Womanindonesia.co.id – Kesehatan jiwa memiliki prioritas rendah di negara-negara Asia Tenggara, termasuk Indonesia, dan membangun basis pengetahuan kesehatan jiwa, termasuk depresi, di negara-negara Asia Tenggara merupakan salah satu prioritas terendah saat ini.
Depresi juga tidak dipahami dengan baik di Asia Tenggara, stigma dan kesadaran yang rendah menghambat akses pasien terhadap pengobatan. Akibatnya, pasien terus-menerus merasa frustrasi dan tidak berdaya.
Kurangnya pemahaman akan perbedaan tentang jenis depresi di antara pasien, perawat, dan profesional medis umum pada akhirnya membuat gejala dan pengalaman sering dianggap sama untuk setiap penderita.
Depresi itu seperti samudera dan lautan biru yang sangat luas, semakin dalam kita masuki akan semakin gelap, dan semakin dekat ke permukaan akan ada peluang lebih baik untuk bertahan hidup.
Gangguan depresi mempengaruhi 86 juta orang di Asia Tenggara dan itu hanyalah puncak gunung es dari pasien yang sadar dan paham akan depresi. Pada umumnya, orang mengira mereka tahu tentang depresi, tetapi mereka tidak memahaminya.
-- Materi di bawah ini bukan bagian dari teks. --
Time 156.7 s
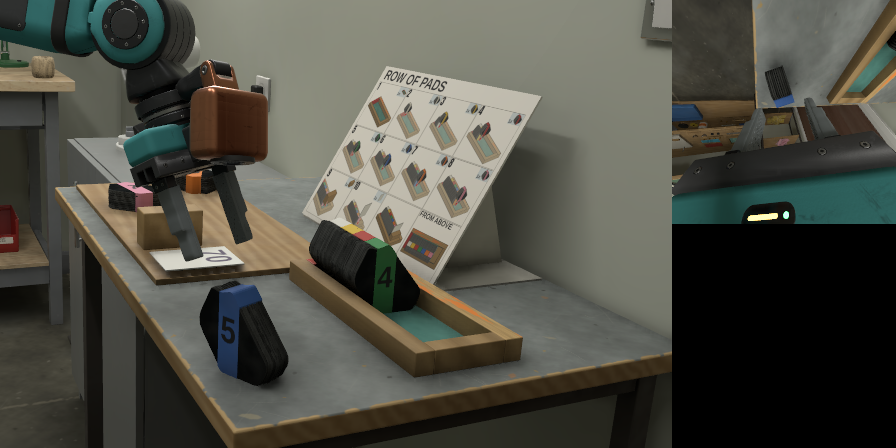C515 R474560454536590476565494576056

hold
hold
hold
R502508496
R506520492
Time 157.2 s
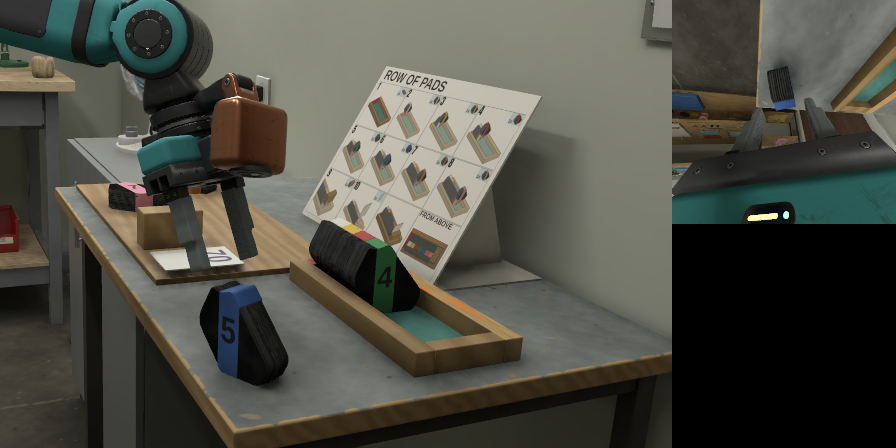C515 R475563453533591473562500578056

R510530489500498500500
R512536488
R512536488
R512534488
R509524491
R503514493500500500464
Penanganan depresi saat ini di Asia baru menyentuh puncak gunung es. Bahkan, terdapat stigma sosial seputar depresi di Asia Tenggara, termasuk Indonesia masyarakat terus menstigmatisasi (memberikan stigma negatif) orang dengan depresi karena alasan budaya, agama, atau profesional. Hal ini dapat menyebabkan pasien merasa malu, minder dan merasa tidak diterima.
Di Indonesia, data Riset Kesehatan Dasar (Riskesdas) 2018 menunjukkan lebih dari 19 juta penduduk berusia lebih dari 15 tahun mengalami gangguan jiwa emosional, dan lebih dari 12 juta penduduk berusia lebih dari 15 tahun mengalami depresi.
Psikiater dr. Eva Suryani, Sp.KJ mengatakan bahwa kondisi penderita gangguan kesehatan jiwa, termasuk depresi dapat menjadi lebih buruk. Depresi itu seperti samudera biru yang dalam. Orang dengan depresi sering merasa seperti tenggelam di bawah ombak.
Depresi juga datang pada berbagai tingkat kedalaman; semakin dalam depresinya, semakin gelap warnanya. Orang harus menyadari bahwa memahami kondisi dan gejalanya dapat membantu pasien.
“Ketidakseimbangan kimia dapat menyebabkan depresi, namun depresi dapat dikelola dan diobati oleh tenaga kesehatan profesional,” kata dr. Eva pada peluncuran Kampanye Edukasi Tentang Depresi #MoreThanBlue oleh Johnson & Johnson Indonesia Sabtui (10/12) di Jakarta.
Kampanye Edukasi Tentang Depresi #MoreThanBlue

Johnson & Johnson, di tingkat global telah berdedikasi untuk meningkatkan tingkat kesembuhan penderita gangguan jiwa selama lebih dari 60 tahun. Bahkan selama lebih dari setengah abad terakhir, Janssen Pharmaceutical Companies of Johnson & Johnson telah menemukan, mengembangkan, dan meluncurkan banyak pengobatan inovatif untuk kondisi yang memengaruhi otak dan sistem saraf pusat.
Johnson & Johnson juga memperluas akses ke perawatan kesehatan mental untuk populasi yang paling rentan dan kurang terlayani di dunia, dimulai di Rwanda. Selain itu, perusahaan juga mendukung program kesehatan mental yang menyediakan sumber daya untuk mendukung petugas kesehatan garis depan di seluruh dunia.